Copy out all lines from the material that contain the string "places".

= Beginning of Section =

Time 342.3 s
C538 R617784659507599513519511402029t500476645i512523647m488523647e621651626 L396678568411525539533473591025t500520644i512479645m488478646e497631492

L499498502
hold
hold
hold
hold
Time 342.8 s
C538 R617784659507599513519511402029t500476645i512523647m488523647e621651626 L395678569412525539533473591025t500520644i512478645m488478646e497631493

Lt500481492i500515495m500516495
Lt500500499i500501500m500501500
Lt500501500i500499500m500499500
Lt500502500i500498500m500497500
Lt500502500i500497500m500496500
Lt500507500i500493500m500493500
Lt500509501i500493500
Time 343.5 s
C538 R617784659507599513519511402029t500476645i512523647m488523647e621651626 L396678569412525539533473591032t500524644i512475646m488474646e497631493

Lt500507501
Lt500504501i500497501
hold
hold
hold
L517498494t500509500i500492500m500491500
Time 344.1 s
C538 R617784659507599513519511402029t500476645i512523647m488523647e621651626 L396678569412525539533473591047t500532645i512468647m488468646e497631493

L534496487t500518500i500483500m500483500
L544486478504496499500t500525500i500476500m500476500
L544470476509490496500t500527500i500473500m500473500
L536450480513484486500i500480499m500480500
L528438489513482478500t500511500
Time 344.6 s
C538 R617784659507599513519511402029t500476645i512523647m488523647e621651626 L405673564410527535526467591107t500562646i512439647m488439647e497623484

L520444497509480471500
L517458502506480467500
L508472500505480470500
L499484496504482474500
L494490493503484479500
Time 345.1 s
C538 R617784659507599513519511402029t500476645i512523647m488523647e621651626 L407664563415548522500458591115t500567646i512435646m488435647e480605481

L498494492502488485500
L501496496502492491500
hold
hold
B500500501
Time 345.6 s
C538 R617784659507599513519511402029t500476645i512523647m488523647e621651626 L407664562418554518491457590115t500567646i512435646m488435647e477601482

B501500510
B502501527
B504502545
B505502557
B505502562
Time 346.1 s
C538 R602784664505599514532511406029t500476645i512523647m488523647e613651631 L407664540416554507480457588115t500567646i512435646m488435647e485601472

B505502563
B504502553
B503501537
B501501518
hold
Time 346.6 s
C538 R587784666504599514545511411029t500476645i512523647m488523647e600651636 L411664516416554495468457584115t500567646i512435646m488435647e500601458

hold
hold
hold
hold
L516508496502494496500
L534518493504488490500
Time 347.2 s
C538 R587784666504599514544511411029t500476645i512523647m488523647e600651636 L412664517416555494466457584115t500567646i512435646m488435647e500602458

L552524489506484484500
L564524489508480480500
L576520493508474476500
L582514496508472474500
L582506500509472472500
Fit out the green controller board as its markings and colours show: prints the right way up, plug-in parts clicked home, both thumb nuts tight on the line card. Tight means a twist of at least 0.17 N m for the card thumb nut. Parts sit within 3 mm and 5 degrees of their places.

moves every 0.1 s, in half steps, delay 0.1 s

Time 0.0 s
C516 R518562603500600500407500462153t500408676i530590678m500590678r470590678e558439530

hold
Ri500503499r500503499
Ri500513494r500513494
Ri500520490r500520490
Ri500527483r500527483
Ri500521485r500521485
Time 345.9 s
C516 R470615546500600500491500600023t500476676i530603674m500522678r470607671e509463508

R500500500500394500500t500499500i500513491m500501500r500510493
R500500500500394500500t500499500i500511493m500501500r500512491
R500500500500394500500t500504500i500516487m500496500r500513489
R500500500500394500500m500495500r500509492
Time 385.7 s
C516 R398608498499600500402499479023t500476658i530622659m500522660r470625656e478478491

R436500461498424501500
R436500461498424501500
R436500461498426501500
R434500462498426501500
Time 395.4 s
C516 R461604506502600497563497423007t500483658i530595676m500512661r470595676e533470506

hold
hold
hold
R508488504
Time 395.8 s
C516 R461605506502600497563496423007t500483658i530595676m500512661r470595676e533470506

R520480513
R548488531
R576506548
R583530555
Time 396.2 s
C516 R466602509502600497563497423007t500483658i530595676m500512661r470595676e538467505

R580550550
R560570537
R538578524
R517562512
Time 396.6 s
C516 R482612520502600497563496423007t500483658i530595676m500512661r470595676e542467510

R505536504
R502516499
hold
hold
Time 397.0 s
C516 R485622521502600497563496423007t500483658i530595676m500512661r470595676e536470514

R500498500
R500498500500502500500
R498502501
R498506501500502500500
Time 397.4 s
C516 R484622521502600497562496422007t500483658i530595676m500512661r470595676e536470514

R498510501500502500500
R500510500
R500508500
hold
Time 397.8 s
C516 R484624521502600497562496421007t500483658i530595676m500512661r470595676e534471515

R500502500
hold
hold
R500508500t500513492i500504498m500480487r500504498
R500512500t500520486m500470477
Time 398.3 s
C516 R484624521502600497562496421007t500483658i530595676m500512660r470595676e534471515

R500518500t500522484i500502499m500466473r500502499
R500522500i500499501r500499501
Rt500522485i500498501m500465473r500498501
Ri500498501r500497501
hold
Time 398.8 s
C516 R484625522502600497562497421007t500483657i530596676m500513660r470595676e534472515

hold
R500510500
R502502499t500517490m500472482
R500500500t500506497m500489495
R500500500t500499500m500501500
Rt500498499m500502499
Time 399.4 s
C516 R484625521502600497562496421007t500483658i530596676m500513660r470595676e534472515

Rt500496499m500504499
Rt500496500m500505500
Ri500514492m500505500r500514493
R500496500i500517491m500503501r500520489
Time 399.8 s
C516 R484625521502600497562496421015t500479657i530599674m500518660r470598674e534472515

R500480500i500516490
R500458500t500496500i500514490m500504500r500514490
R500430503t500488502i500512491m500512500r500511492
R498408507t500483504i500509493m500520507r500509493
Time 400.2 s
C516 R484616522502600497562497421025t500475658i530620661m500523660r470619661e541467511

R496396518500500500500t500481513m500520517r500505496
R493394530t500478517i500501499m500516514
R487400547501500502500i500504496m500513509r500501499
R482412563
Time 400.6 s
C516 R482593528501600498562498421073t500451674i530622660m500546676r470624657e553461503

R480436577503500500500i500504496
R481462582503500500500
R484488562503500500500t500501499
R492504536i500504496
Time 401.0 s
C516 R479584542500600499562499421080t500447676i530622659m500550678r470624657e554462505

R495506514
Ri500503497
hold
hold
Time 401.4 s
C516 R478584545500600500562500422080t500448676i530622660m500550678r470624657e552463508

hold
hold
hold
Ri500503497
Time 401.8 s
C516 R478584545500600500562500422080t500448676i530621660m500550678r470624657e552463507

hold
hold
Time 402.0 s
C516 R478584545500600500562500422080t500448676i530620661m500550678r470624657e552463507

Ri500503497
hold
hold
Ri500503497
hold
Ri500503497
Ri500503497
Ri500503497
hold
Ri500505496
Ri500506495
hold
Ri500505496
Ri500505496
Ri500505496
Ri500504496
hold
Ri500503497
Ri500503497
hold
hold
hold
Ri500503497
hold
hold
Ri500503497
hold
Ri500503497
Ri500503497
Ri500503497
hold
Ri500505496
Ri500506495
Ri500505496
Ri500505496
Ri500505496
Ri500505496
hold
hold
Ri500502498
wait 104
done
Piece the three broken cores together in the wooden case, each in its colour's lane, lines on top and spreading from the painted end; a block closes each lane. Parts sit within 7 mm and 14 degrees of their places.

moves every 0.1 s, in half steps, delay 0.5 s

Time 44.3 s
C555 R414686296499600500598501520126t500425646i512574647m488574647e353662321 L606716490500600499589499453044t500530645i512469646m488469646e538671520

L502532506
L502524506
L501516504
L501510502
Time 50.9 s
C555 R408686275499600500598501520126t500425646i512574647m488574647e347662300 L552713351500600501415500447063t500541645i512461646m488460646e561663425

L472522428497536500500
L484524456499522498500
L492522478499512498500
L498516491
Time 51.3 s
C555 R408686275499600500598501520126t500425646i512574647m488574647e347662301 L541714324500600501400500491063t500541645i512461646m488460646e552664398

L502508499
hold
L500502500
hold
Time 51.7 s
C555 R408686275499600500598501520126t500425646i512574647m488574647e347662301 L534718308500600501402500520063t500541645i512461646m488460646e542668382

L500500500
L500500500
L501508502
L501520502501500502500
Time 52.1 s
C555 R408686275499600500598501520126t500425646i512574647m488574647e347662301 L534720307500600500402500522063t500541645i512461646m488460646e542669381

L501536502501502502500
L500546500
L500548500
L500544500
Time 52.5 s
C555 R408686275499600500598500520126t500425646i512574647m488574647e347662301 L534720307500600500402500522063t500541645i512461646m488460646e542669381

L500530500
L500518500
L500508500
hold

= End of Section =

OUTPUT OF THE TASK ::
Fit out the green controller board as its markings and colours show: prints the right way up, plug-in parts clicked home, both thumb nuts tight on the line card. Tight means a twist of at least 0.17 N m for the card thumb nut. Parts sit within 3 mm and 5 degrees of their places.
Piece the three broken cores together in the wooden case, each in its colour's lane, lines on top and spreading from the painted end; a block closes each lane. Parts sit within 7 mm and 14 degrees of their places.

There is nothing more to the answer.